Implications for future surveillance

We believe our seroprevalence findings offer another point of insight into the myriad of factors influencing differential survival associated with HPAI outbreaks in the wild and have important implications for future monitoring and surveillance for HPAIV. Given seroprevalence is consistently higher than virus shedding rates, we believe monitoring virus shedding alone substantially underestimates the true number of birds experiencing AIV infection, and thus, may not be an adequate stand-alone tool for prioritizing species for surveillance sampling. Further, we believe that without seroprevalence information, species with low rates of shedding could be prematurely dismissed in surveillance plans. Species with low rates of shedding, but high seroprevalence, may be potential HPAIV carriers, and hence deserve further consideration. Seroprevalence information could also be used to exclude some species from future live-bird surveillance.

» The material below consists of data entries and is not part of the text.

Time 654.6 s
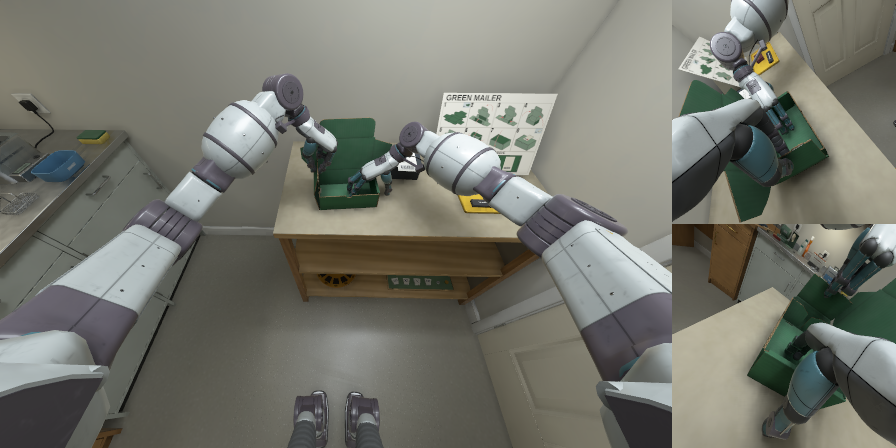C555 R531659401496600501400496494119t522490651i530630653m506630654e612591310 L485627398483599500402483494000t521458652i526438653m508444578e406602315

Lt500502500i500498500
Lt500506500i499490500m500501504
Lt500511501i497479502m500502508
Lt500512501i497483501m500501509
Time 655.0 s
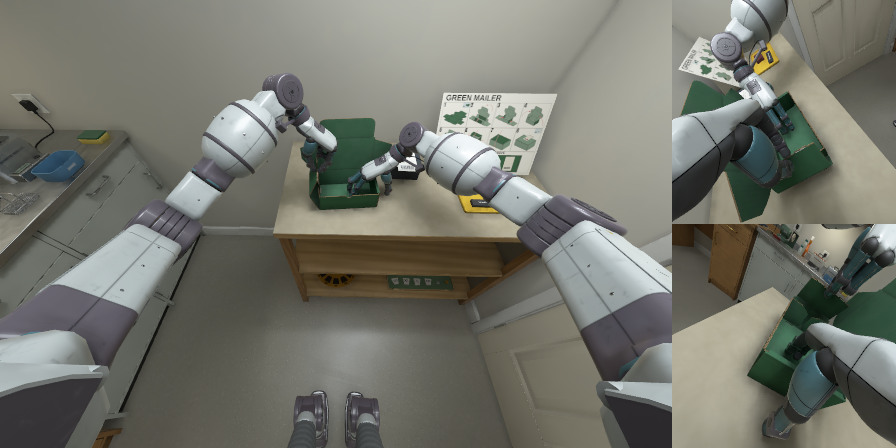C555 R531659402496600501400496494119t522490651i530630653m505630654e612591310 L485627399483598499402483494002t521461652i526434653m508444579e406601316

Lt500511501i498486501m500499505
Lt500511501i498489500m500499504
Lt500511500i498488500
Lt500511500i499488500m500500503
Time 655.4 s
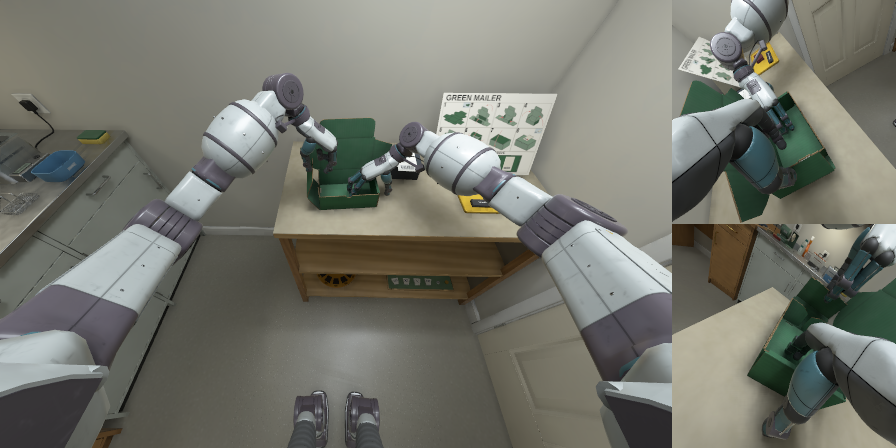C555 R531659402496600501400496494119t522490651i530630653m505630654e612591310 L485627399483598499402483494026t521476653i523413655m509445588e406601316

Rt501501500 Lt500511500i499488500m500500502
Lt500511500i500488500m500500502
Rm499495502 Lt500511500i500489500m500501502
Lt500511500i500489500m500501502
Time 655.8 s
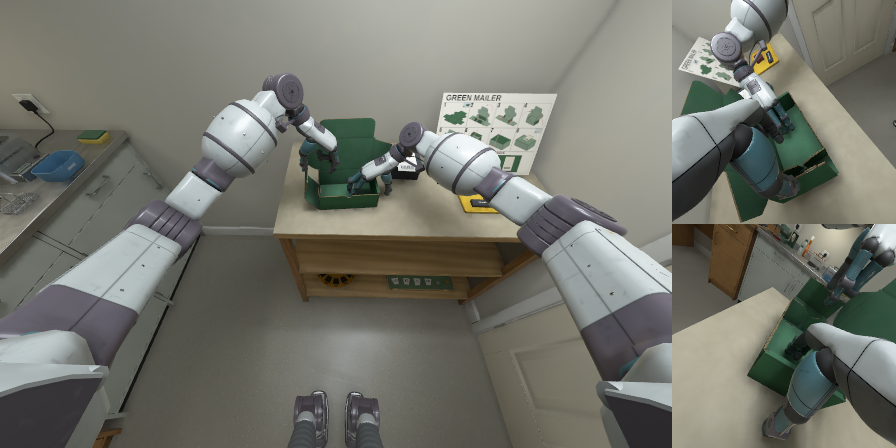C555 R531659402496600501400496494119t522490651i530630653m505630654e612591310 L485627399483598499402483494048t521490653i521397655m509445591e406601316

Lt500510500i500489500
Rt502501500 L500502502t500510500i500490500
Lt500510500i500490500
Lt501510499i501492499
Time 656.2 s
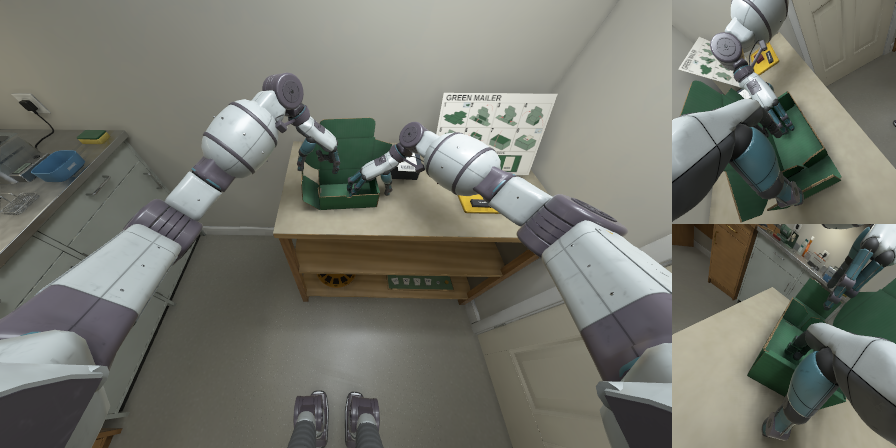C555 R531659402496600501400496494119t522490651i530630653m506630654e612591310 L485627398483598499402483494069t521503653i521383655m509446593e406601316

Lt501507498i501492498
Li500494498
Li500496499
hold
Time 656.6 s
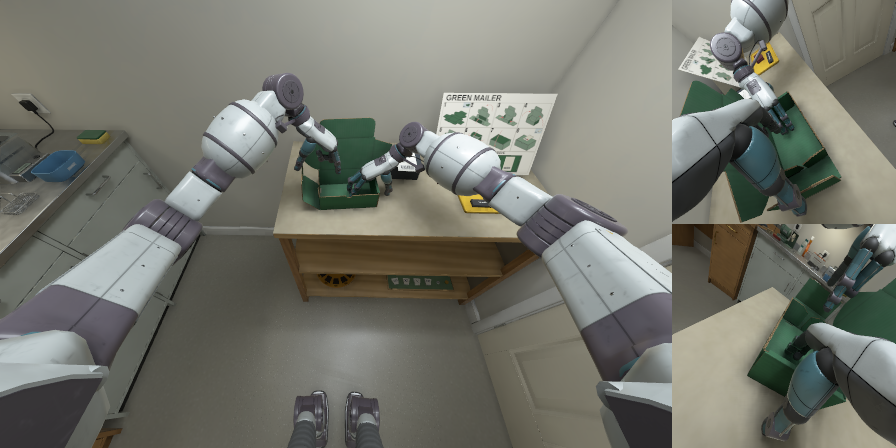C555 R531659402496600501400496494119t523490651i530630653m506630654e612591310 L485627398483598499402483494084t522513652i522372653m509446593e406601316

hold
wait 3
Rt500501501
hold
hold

For example, species with low rates of AIV infection and low prevalence of antibodies could more safely be considered unlikely reservoir hosts, and thus, excluded from further monitoring. However, the AIV-naïve species may be good sentinels during HPAIV mortality events because they have limited potential for cross-immunity. Overall, our results, in concert with those from other AIV antibody prevalence studies [19], [29], [47], suggest that surveillance for virus shedding alone may provide an incomplete picture of transmission potential relative to surveys which also include antibodies.

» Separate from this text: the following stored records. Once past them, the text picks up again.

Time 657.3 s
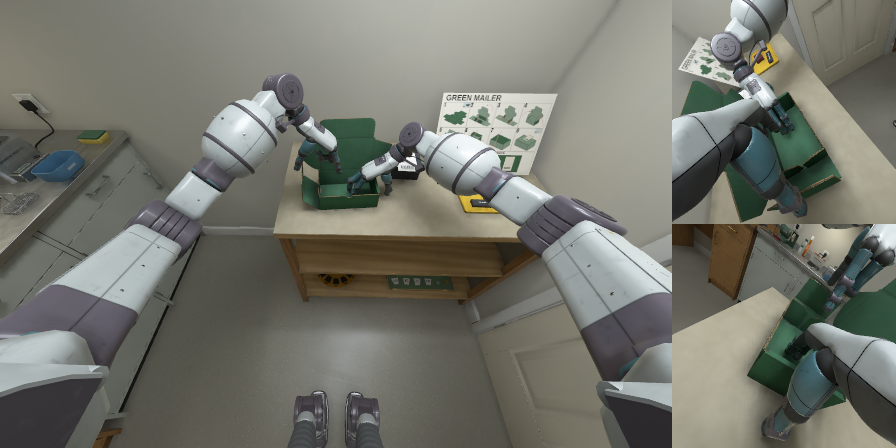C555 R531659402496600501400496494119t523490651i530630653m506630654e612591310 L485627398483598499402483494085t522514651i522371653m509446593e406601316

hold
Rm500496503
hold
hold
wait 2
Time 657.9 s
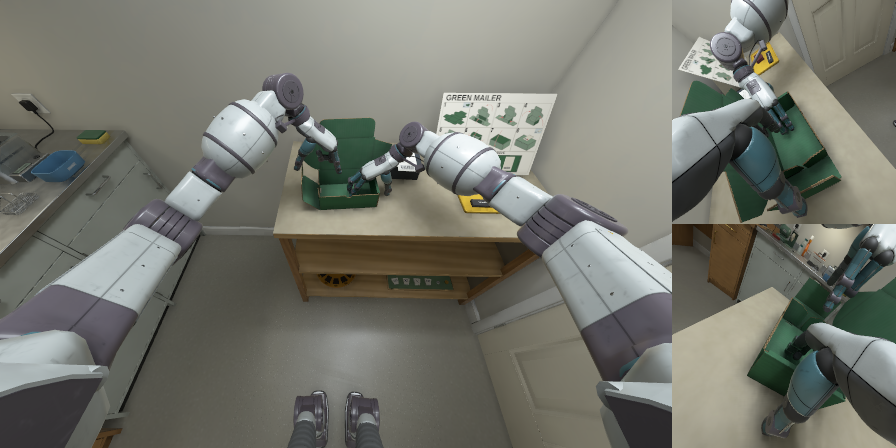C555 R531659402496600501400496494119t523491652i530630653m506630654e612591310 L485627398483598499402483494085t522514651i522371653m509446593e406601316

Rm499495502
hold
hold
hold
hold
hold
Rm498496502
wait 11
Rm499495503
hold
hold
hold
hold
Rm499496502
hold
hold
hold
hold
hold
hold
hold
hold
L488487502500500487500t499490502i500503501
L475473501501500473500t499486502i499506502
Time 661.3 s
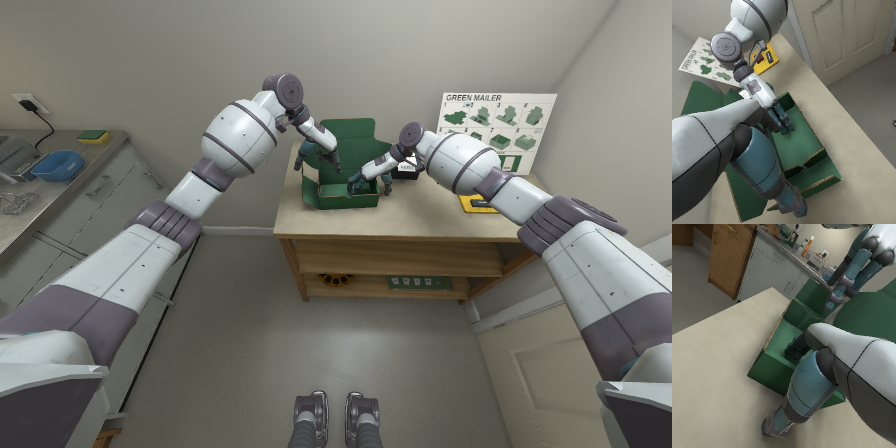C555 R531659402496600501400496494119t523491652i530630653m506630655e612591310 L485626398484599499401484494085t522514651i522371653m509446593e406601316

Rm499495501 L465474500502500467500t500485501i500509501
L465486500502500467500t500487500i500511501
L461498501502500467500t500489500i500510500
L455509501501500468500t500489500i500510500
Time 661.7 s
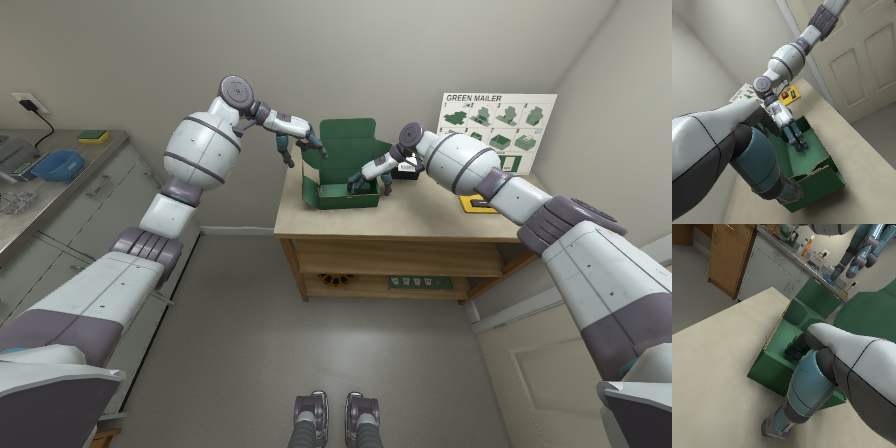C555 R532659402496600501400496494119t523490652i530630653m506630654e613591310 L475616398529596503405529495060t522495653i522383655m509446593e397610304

Seroprevalence is a complex measure that involves cumulative infection, cross-immunity, and antibody lifetime [30]. While it clearly indicates where infection has occurred and can provide a good indication of potential host species, it also comes with caveats that can limit inference [30], [48]. Without clear knowledge of transmission or antibody persistence patterns, identification of reservoir hosts using seroprevalence alone can be limited [48]. Furthermore, interpretation of seroprevalence in relation to HPAIV surveillance can be difficult. For example, birds without previous exposure to AIV (or short-term antibody persistence) may be more susceptible to HPAIV (i.e., given lack of cross-protective antibodies), and thus, become important indictors of an HPAIV outbreak. However, higher HPAIV mortality may also render them inefficient in long-range disease transmission. In contrast, a portion of birds with LPAIV antibodies may have a higher likelihood of surviving HPAIV infection, and therefore, more opportunity for transmission beyond localized hotspots. While these sero-positive birds might have reduced durations and rates of viral shedding (shortening the window for detecting HPAIV [45]), their HPAIV infections might be detectable with subtype-specific AIV serology.

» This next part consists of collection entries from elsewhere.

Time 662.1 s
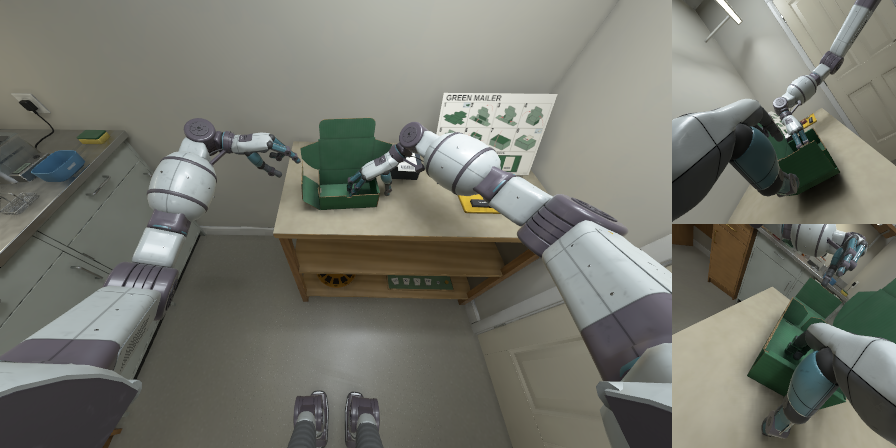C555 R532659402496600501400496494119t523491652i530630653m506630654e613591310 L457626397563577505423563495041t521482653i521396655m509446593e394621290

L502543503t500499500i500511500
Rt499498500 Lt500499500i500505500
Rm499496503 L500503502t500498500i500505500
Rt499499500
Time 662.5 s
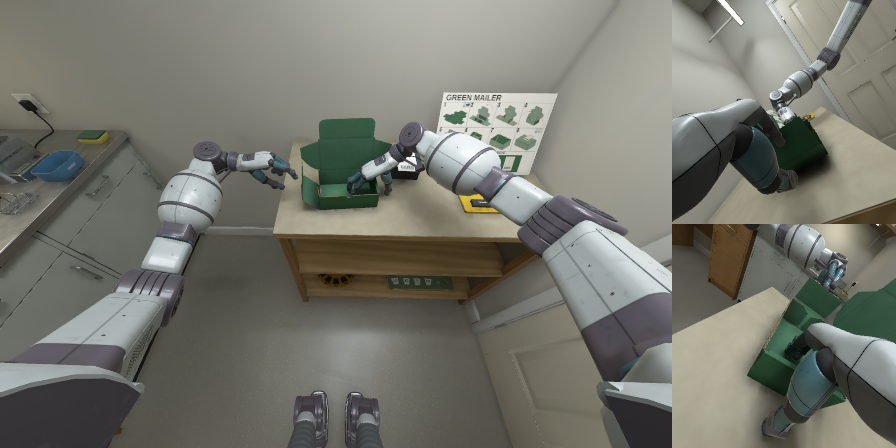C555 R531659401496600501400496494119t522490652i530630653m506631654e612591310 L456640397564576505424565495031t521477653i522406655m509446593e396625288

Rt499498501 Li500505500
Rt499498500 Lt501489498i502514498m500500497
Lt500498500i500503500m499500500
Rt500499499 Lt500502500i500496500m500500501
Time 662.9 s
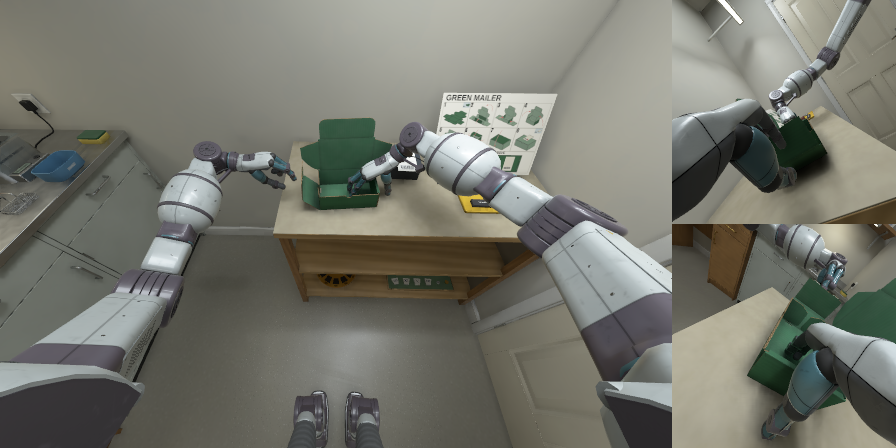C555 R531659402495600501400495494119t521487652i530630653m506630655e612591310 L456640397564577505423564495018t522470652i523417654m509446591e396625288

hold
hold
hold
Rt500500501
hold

The balance between allocating surveillance resources to detection of virus versus antibodies, as well as appropriate ways to combine the two, will require careful consideration. However, we believe populations with high seroprevalence rates (even those with low shedding rates), should be included in surveillance plans, as these species have demonstrated a high potential for contracting AIV infections. Serologic testing for antibody presence, coupled with serotype specific antibody testing, could 1) provide information on prevalence and AIV subtypes of previous exposure, 2) help determine antibody longevity and cross-protection (e.g., [10]), and 3) enhance overall information on rates of infection and disease dynamics. Therefore, we recommend future surveillance plans include seroprevalence information in developing measures of AIV infection to assess risk for a species. We also suggest that key species with high seroprevalence rates are sampled throughout the annual cycle, to identify periods and places of transmission and illness (e.g., [18], [30]). Finally, our understanding of factors which influence infection rates would be greatly improved by examining both serologic and infection data relative to aggregation patterns (bird density), wintering areas, susceptibilities, average life-spans, terrestrial versus marine habits, and environmental reservoirs.